5ª Feira, 17-V: Rogações: Uso correcto dos bens da terra.
Act 18, 1-8 / Jo 16, 16-20
Paulo foi procurá-los, ficou em casa deles, e começou a trabalhar. Tinham a profissão de fabricantes de tendas.
Neste dia das Rogações procuremos elevar até Deus as nossas preces para que Ele nos ajude a levar à prática o seu projecto a respeito do mundo e dos homens. Colaboramos no projecto de Deus sobre a criação, de um modo especial através do trabalho.
«O trabalho humano procede imediatamente das pessoas criadas à imagem de Deus e chamadas a prolongar, umas com as outras, a obra da criação, dominando a terra… O trabalho pode ser um meio de santificação e uma animação das realidades terrenas no Espírito de Cristo» (CIC, 2427).
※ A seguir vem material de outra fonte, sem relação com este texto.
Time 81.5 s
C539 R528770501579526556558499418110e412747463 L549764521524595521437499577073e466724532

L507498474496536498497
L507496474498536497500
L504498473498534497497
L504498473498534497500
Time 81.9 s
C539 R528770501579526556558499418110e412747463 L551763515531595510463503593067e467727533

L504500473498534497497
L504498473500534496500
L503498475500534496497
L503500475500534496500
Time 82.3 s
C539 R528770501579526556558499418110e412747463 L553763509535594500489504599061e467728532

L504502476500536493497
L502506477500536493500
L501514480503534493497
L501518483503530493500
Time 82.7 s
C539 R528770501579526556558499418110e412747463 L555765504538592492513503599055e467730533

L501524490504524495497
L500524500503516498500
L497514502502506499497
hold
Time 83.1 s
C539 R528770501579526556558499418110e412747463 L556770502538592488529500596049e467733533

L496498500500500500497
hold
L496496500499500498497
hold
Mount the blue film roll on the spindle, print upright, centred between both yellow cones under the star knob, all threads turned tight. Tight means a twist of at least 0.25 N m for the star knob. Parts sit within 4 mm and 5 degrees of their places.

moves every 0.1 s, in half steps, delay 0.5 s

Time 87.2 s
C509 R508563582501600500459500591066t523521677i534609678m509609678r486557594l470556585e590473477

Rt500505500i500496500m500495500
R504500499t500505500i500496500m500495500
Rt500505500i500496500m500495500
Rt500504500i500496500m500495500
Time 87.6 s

6ª Feira, 18-V: O verdadeiro sentido da vida.
Act 18, 9-18 / Jo 16, 20-23
Haveis de chorar e de lamentar-vos, ao passo que o mundo se há-de alegrar, mas a vossa tristeza tornar-se-á em alegria.
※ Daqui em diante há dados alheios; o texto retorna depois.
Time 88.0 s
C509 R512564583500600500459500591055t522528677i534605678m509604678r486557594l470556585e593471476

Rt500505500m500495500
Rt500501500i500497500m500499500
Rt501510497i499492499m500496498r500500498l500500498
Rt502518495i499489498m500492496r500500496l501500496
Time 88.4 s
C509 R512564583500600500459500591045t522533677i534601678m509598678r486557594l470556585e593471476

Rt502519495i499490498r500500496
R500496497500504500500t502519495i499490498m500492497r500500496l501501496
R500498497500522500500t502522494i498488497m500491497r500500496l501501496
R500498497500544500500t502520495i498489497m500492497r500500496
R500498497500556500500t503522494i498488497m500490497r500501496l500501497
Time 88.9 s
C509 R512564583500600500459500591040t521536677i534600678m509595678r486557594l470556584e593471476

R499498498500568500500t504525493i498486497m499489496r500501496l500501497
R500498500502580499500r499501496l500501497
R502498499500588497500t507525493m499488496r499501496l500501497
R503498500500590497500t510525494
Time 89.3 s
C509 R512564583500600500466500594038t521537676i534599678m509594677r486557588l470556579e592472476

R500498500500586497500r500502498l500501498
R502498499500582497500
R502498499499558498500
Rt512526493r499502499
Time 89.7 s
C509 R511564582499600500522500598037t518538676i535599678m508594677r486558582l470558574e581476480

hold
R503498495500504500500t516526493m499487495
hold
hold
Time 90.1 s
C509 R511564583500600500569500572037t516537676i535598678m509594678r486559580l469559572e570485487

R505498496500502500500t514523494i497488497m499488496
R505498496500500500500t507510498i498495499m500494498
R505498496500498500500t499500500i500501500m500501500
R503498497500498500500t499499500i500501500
Estas palavras do Senhor são uma boa ajuda para nós. Com efeito, às vezes, parece-nos que aqueles que nada querem com a religião se divertem, gozam a vida, têm bons lucros nos negócios (com alguma corrupção), enquanto nós, que procuramos seguir o Senhor, não temos tanto sucesso.
Mas o Senhor conforta-nos, como a S. Paulo: «Não tenhas receio, que eu estou contigo» (Leit). Mostra-nos como o verdadeiro sentido da vida não está confinado ao horizonte terreno, mas abre-se para a eternidade. É o sentido das bem-aventuranças.

Sábado, 19-V: A importância da oração.
Act 18, 23-28 / Jo 16, 23-28
O que pedirdes ao Pai, Ele vo-lo dará em meu nome. Pedi e recebereis, para que a vossa alegria seja completa.
Jesus anima-nos a pedir ao Pai em seu nome (cf Ev), tendo em conta as nossas necessidades, mas sem esquecer as petições do Pai-nosso. A oração é como a respiração do cristão. Por isso, procuramos transformar tudo o que fazemos em oração.
A oração também nos permite conhecer melhor o Senhor, porque o Espírito Santo nos recorda os ensinamentos de Jesus. Priscila e Áquila procuraram expor com maior exactidão o caminho de Deus a Apolo (cf Leit). Maria, mestra de oração, ajuda-nos a pedir o que é conveniente, como aconteceu em Caná!